Where the heartbreak sets in: The “unfortunate truths”​


As with many “mature” models, the LS500 is showing its age, and that comes with tradeoffs — some severe for discerning buyers.


Major drawbacks / risks


  1. Outdated platform / aging architecture
    The current LS generation was last fundamentally redesigned several years ago. Many rivals (Mercedes S-Class, BMW 7, Genesis G90) have newer underpinnings, more modern electronics, improved electrification, and better dynamic performance.
    Car and Driver explicitly calls it “showing its age” and says its “driving demeanor fails to live up to its aggressive styling.”
  2. Weakness in driving engagement / performance
    If you want a flagship sedan that’s fun to drive, the LS falls short. Its focus is comfort and refinement, which means rivals with sportier calibrations, more power, and sharper handling feel more compelling to many buyers.
    The hybrid version also is criticized for offering little performance upside and having a CVT-based transmission that feels “sloppy.”
  3. Complex systems, more things to break
    Over time, as cars accumulate miles, luxury sedans with many systems (air suspension, electronics, advanced driver assist sensors, etc.) tend to have more failure points. The LS is no exception.
    • The LS uses air suspension in many trims — that can be a source of expensive repairs (leaks, compressors, sensors).
    • Electronics/infotainment may lag behind competitors. Some users already complain about aged UI, controls, infotainment lag, etc.
    • There’s also a recent recall: in 2025 Toyota / Lexus recalled certain LS models (2024–2025) for a digital instrument cluster display issue (cluster may fail to show critical info).
  4. Limited updates / stagnation
    For 2025, the LS only gets a price hike; there are no major mechanical or structural updates.
    That means if you're buying new now, you're already stepping into a car that’s “old news.”
  5. Changing market dynamics / lower demand for sedans
    The luxury sedan segment is shrinking. Customers are gravitating toward SUVs and crossovers. The economics of producing and maintaining flagship sedans are more challenging.
    Also, in the UK, the LS has already been dropped from the lineup, citing poor sales and regulatory issues.
  6. Resale / obsolescence risk
    Because it’s already toward the end of its lifecycle, you may face accelerated depreciation, difficulty in parts sourcing or updates, or lower buyer interest in the future.

So — should you buy one in 2025?​


It boils down to your priorities, risk tolerance, and how much you care about “future proofing.”


Here are scenarios:
If your priority is …Verdict / caution
Absolute comfort, luxury, and quiet cruisingLS still delivers.
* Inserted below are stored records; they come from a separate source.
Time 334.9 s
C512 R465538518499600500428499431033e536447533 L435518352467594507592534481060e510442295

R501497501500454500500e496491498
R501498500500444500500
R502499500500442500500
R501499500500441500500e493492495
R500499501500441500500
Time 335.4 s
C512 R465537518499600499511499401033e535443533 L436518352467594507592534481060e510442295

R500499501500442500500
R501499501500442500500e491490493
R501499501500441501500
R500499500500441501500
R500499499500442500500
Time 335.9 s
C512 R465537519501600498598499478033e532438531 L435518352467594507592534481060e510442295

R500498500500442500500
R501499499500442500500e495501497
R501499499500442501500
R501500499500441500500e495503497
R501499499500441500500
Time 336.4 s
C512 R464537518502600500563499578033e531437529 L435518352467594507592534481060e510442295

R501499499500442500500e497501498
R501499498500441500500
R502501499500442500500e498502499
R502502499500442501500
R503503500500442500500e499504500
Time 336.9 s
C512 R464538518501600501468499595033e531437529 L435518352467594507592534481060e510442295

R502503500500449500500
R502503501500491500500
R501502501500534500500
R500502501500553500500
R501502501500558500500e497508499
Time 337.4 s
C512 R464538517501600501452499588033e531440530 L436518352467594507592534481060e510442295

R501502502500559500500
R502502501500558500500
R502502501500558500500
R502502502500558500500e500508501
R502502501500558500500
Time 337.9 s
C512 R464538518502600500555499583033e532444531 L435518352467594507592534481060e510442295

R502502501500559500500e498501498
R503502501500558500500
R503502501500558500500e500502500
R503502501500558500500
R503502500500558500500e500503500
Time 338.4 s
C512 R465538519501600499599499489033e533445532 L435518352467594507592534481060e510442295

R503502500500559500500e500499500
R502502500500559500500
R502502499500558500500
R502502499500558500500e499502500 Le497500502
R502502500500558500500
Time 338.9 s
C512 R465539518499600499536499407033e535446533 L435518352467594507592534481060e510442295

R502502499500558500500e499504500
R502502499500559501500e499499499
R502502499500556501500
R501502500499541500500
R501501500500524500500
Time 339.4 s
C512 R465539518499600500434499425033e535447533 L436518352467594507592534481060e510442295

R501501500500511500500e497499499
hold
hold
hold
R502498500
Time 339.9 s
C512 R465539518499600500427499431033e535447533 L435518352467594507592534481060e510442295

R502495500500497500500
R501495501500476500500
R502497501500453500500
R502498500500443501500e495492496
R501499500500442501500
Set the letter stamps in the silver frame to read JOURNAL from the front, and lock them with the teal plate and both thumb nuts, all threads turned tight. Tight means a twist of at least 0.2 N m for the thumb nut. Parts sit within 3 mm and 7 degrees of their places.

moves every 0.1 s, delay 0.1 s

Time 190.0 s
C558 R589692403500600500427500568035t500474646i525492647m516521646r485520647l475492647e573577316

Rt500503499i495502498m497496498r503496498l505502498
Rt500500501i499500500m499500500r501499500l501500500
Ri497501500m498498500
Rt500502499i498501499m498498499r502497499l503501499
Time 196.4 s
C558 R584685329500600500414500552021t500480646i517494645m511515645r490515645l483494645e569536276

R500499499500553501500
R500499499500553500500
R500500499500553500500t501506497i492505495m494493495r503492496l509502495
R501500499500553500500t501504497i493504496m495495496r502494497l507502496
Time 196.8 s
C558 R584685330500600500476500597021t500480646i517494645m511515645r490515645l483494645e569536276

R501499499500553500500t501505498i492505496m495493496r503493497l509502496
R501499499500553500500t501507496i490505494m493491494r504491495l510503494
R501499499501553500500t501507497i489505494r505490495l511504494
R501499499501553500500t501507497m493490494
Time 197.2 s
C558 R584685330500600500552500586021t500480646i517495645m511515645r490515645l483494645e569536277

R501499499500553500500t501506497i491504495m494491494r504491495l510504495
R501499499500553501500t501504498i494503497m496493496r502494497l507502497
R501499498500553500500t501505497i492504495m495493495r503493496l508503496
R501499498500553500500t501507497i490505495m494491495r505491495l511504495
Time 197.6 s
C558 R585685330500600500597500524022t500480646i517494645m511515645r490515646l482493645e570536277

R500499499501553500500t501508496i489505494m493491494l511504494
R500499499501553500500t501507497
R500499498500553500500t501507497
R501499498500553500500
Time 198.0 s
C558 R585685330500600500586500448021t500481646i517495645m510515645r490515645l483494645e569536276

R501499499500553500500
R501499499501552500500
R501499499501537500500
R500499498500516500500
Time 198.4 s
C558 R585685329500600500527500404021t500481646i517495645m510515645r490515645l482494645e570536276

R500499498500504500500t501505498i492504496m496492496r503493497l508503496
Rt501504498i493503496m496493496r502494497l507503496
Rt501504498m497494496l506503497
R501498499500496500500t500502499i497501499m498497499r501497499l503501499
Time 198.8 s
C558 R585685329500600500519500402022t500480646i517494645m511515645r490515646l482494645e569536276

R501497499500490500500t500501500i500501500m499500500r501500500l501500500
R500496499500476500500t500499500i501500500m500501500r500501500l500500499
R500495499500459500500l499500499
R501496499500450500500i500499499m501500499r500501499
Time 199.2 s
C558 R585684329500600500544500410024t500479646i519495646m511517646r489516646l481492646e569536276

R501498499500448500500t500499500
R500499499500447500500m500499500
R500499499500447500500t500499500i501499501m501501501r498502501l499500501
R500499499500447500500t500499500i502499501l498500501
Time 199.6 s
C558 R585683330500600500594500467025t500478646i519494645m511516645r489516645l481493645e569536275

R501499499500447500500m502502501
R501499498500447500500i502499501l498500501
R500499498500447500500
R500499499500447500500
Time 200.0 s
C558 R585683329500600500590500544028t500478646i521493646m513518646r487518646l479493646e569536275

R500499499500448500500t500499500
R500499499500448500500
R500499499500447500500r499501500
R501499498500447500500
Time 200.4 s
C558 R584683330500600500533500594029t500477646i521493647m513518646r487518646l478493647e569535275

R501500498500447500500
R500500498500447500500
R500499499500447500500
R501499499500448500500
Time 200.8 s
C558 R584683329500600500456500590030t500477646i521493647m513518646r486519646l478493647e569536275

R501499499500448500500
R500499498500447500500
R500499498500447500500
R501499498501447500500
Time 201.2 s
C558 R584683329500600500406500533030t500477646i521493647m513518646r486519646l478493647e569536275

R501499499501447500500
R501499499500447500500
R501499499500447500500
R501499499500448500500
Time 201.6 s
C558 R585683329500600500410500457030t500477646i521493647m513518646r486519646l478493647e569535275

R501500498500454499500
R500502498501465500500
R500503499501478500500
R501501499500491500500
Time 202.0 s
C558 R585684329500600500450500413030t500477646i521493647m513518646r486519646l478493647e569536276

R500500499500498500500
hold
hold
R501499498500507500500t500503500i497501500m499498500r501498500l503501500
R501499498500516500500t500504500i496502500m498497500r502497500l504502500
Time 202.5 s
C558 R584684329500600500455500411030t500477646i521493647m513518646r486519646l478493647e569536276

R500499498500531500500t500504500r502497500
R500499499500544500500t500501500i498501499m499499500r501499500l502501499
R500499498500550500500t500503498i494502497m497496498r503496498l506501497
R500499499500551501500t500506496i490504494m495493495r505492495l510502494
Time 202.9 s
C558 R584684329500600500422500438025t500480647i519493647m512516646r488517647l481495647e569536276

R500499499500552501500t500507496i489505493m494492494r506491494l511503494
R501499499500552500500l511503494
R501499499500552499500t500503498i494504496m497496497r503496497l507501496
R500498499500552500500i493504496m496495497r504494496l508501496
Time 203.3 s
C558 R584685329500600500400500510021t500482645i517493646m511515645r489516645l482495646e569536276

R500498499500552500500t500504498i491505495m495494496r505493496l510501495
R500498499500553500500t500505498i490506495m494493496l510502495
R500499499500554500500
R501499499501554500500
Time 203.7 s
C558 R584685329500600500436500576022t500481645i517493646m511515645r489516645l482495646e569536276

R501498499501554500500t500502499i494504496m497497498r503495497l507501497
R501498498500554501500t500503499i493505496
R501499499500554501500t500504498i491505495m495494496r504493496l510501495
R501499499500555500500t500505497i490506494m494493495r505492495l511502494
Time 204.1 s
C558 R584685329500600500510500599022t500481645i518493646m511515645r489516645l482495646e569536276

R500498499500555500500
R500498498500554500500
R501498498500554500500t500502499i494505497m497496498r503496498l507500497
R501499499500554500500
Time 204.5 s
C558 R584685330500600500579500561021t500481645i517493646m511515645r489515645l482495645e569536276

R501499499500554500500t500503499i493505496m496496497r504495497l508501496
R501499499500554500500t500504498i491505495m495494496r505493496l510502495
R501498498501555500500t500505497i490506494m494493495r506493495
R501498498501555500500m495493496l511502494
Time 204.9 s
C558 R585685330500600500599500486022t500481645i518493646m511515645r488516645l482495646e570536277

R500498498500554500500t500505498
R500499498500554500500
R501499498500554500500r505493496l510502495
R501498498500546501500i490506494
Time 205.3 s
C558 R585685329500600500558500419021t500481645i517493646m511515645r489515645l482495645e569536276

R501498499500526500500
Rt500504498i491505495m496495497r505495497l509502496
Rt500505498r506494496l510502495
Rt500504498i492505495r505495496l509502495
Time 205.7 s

If those are your top criteria and you're okay with compromise elsewhere, it’s a strong choice.
Cutting-edge tech, sporty driving, performanceLook elsewhere (S-Class, BMW 7, Genesis). The LS is behind in that respect.
Lower maintenance risk / long-term reliabilityLexus brand helps, but the advanced systems and aging platform add risk. Be conservative in expectations.
Resale, long-term value, avoiding obsolescenceThere’s real risk here. You may burn in value or get stuck with expensive fixes down the road.

If I were advising myself: I would hesitate. If budget allows, I'd consider waiting to see the next generation (if Lexus announces one), or choose a newer competitor. But if there’s a stellar deal, excellent local dealer support, and you accept its compromises, it’s not a terrible car — just not the “perfect” flagship anymore.